To: Ilaine who wrote (142216)8/1/2004 2:20:04 AM
From: spiral3  Respond to of 281500
 
I think once you get really serious, you realize you don't understand anything, probably never will, and just try to sit back and enjoy it while it lasts. So non-attachment isn't my first impulse in life.

There is a great deal to know and understand, but I think there is some stuff we can pretty safely tuck into our belts at this point. It's not about that there are known knowns and unkown knowns or unknown unknowns or known unknowns or whatever it was that Rummy was talking about, he seemed confused to me, it's about transforming one into the other, and it can be done, and is, in both directions, on a daily basis, no matter how much there is still left to find out. The method used is important in that things are either coherent or they aren't, so to speak, and it is in this way that the means determine the ends, this is natural law. As for sitting back and enjoying it while it lasts, sounds pretty non-attached to me.

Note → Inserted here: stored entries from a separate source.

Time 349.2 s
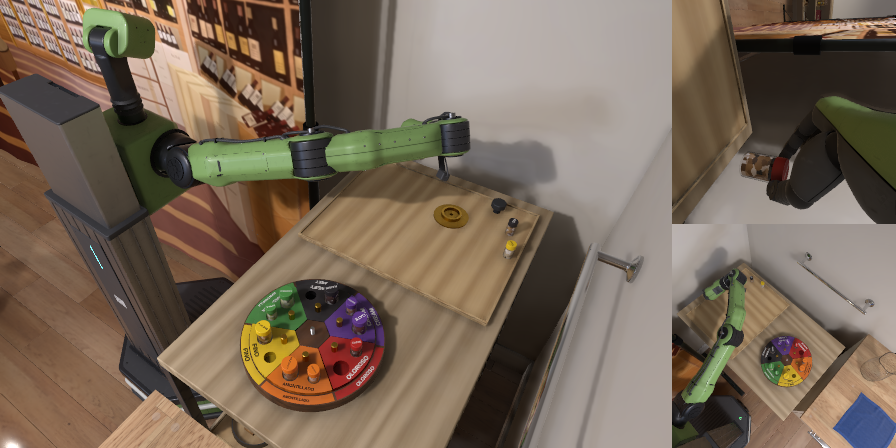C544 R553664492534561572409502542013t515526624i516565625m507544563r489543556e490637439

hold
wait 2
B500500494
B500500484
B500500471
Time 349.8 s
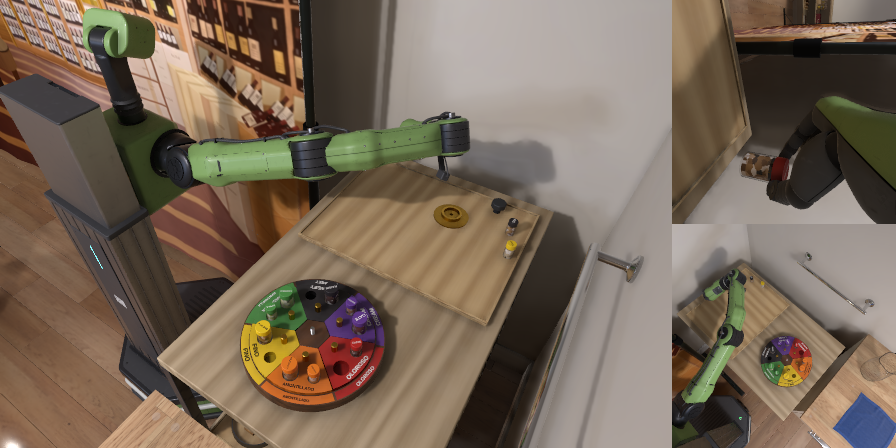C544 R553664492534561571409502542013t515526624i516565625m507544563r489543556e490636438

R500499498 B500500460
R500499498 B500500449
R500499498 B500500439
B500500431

Robert Thurman wrote a book on the Tibetan Book of the Dead, which he will tell you is a terribly inaccurate name that happened unfortunately, to become the common title in the West, but is actually much better translated as The Great Book of Natural Liberation through Understanding in the Between. That would be the Between between death and birth. I take it you never saw the movie, and I can tell that yes, you do like to read weird stuff, no argument from me on that.



To: Ilaine who wrote (142216)8/3/2004 10:44:10 AM
From: Noel de Leon  Read Replies (1) | Respond to of 281500
 
"All the way from astronomy and alchemy to zoology and zeugmas."

What do zeugmas have to do with alchemy or zoology?